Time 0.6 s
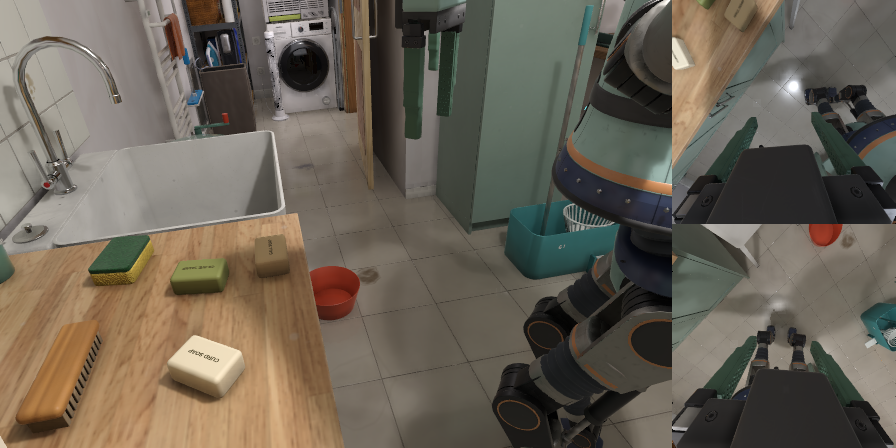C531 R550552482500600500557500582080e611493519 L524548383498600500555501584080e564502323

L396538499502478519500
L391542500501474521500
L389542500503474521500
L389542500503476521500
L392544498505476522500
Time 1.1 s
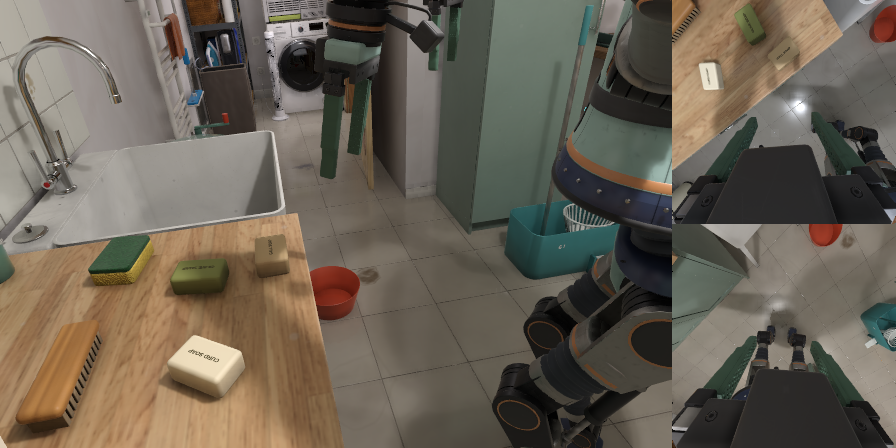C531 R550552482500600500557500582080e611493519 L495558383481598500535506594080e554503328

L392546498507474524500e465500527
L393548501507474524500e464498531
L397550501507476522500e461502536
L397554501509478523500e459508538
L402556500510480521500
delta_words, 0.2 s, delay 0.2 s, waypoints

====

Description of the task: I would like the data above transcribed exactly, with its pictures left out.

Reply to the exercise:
Time 0.6 s
C531 R550552482500600500557500582080e611493519 L524548383498600500555501584080e564502323

L396538499502478519500
L391542500501474521500
L389542500503474521500
L389542500503476521500
L392544498505476522500
Time 1.1 s
C531 R550552482500600500557500582080e611493519 L495558383481598500535506594080e554503328

L392546498507474524500e465500527
L393548501507474524500e464498531
L397550501507476522500e461502536
L397554501509478523500e459508538
L402556500510480521500
delta_words, 0.2 s, delay 0.2 s, waypoints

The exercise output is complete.